This repository contains the official implementation of Deepred-Mt, along with instructions for reproducing results presented in "Deepred-Mt: Deep Representation Learning for Predicting C-to-U RNA Editing in Plant Mitochondria", by A. A. Edera, I. Small, D. H. Milone, and M. V. Sanchez-Puerta. Download PDF.
In land plants, the editosome is a highly sophisticated molecular machine able to convert post-transcriptionally cytidines into uridines (C-to-U) at highly specific RNA positions called editing sites. This RNA editing seems to be partially governed by cis elements, which still remain recalcitrant to characterization.
Deepred-Mt is a novel neural network able to predict C-to-U editing sites in angiosperm mitochondria. Given an RNA sequence, consisting of a central cytidine flanked by 20 nucleotides on each side, Deepred-Mt scores how probable its editing is.
The score is computed from complex cis elements or motifs automatically extracted from the flanking bases by a multi-layer convolutional neural network, whose full architecture is schematically shown below.
To submit RNA/DNA sequences for predicting their C-to-U editing sites with Deepred-Mt, use the following link:
Note 1: To be able to submit, you must be logged in with a Google Account (e.g., Gmail).
Note 2: If difficulties are experienced when submitting sequences, try to use Google Chrome as the web browser.
If you encounter problems when submitting sequences please report an issue.
To install Deepred-Mt on your computer, the following dependencies must be installed:
First, create and activate a new Conda environment
conda create -n deepredmt python=3.7
conda activate deepredmt
Next, install Deepred-Mt from the sources
pip install -U "deepredmt @ git+https://github.com/aedera/deepredmt.git"
Once installed, Deepred-Mt can be executed on the command line to predict
C-to-U editing sites from a desired FASTA
file. Here
is an example FASTA file called seqs.fas
:
deepredmt seqs.fas
This command extracts cytidines from the FASTA file to make predictions based on their surrounding nucleotides.
The following notebooks reproduce experiments in the article.
The experiments reported in the manuscript used three datasets built from these FASTA files, extracted from nucleotide sequences encoding mitochondrial proteins from 21 plant species. In these files, 'E' nucleotides indicate C-to-U editing sites identified by using published RNAseq data, obtained from the European Nucleotide Archive.
Dataset | Description |
---|---|
Training data | 41-bp nucleotide windows whose center positions are either unedited (C) or edited (E) cytidines. Nucleotide windows are labeled according to both the nucleotide in their central positions (0/C, 1/E) and their corresponding editing extents (a value ranging from 0 to 1) |
Task-related sequences | Sequences used for the augmentation strategy proposed in the article. These sequences are 41-bp nucleotide windows whose center positions are thymidines homologous to one of the editing sites in the training data |
Control data | Control data containing fake editing signal "GGCG" within the downstream regions of nucleotide windows that are labeled as 1 (edited) |
More information on the data format is provided here.

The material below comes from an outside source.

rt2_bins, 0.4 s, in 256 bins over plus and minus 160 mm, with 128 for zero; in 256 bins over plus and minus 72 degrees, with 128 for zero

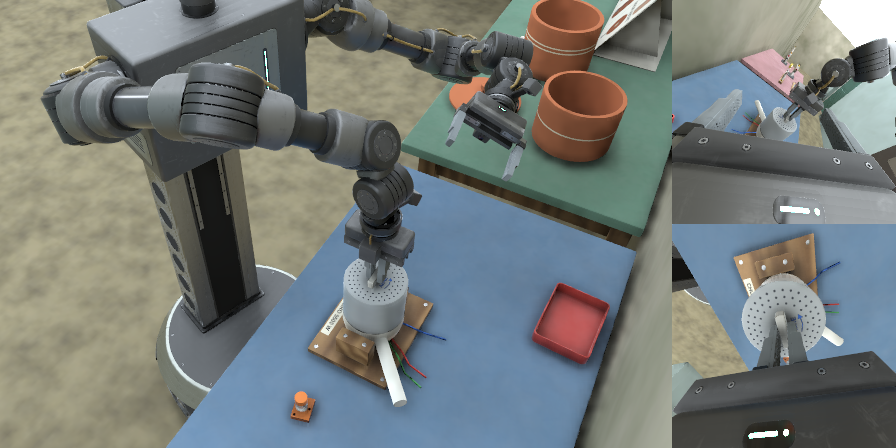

In our experiments, Deepred-Mt was compared to two state-of-the-art methods for predicting editing sites: PREP-Mt and PREPACT. The following figure shows precision-recall curves obtained from the predictions of each method. Deepred-Mt achieves the highest F1 scores and the best areas under the curves (AUPRC) for two predictive scenarios: one excluding synonymous sites (dashed lines) and other including them (solid lines).
Method | Excluded | Included | ||
---|---|---|---|---|
AUPRC | F1 | AUPRC | F1 | |
PREPACT | 0.91 | 0.89 | 0.79 | 0.82 |
PREP-Mt | 0.88 | 0.91 | 0.76 | 0.84 |
Deepred-Mt | 0.96 | 0.92 | 0.91 | 0.86 |
Contributions from anyone are welcome. You can start by adding a new entry here.
Deepred-Mt is licensed under the MIT license. See LICENSE for more details.